According to a letter which the dear old flowered shawl spelled out to us word by word, her grandson had been wounded in seven different places, and had had one hand and one leg amputated. But he hastened to add that he was not worrying a bit about it.
The young girl's mother had one son in the ranks, and a second, aged seventeen, had enlisted and was about to leave for the front. She and her daughter were on their way to embrace him for the last time.
The Belgian soldier was just getting about after an attack of typhoid fever, and the motherly person on my left was travelling towards her husband, a territorial of ripe years whose long nights of vigil beneath bridges and in the mud of the Somme had brought him down with inflammatory rheumatism. Their son, they prayed, was prisoner—having been reported missing since the 30th of August, 1914. This coarse, heavy featured woman of the working classes, cherished her offspring much as a lioness does her young. She told us she had written to the President of the Republic, to her Congressman, her Senator, to the King of Spain, the Norwegian Ambassador, to the Colonel of the Regiment, as well as to all the friends of her son on whose address she had been able to lay hand; and she would keep right on writing until she obtained some result, some information.
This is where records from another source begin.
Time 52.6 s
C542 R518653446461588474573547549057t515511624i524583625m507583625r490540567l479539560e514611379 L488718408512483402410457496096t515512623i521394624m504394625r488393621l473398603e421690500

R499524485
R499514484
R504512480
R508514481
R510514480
She could not, would not, admit that her boy was lost; and scarcely stopping to take breath she would ramble on at length, telling of her hopes and her disappointments to which all the compartment listened religiously while slowly the train rolled along through the smiling, undulating Norman country.
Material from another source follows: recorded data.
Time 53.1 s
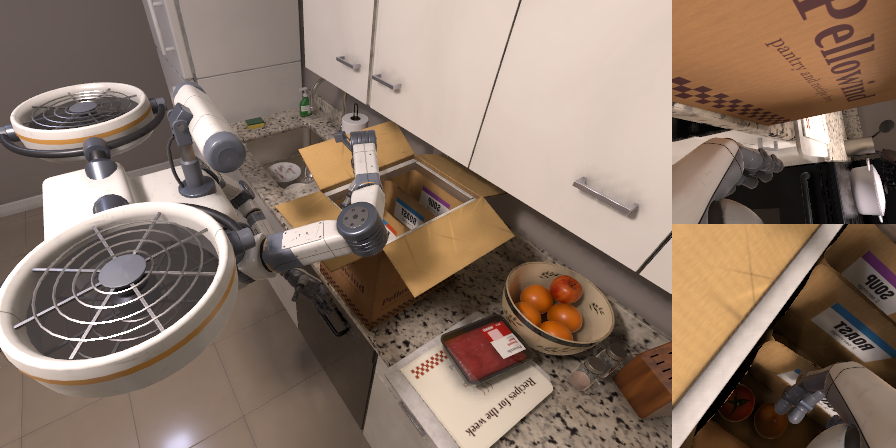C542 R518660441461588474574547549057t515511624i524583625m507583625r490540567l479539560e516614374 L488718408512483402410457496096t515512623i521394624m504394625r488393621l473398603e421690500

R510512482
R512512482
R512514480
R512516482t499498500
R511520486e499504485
Each one did what he could to buoy up the mother's hopes.
The little Southerner seemed to possess a countless number of stories about prisoners, and he presently proceeded to go into minute detail about the parcels he sent to his own son, explaining the regulation as to contents, measures and weights, with so much volubility that the good soul already saw herself preparing a package to be forwarded to her long lost darling.
"You can just believe that he'll never want for anything—if clothes and food will do him any good. There's nothing on earth he can't have if only we can find him, if only he comes back to us."
And growing bolder as she felt the wealth of sympathy surrounding her, she looked over and addressed the woman in mourning, who at that moment smiled gently at her.
"We thought we knew how much we loved them, didn't we, Madame? But we'd never have realised how really deep it was if it hadn't been for this war, would we?"
The woman continued to smile sadly.
"More than likely you've got somebody in it too," persisted the stout Auvergnate, whose voice suddenly became very gentle and trembled a trifle.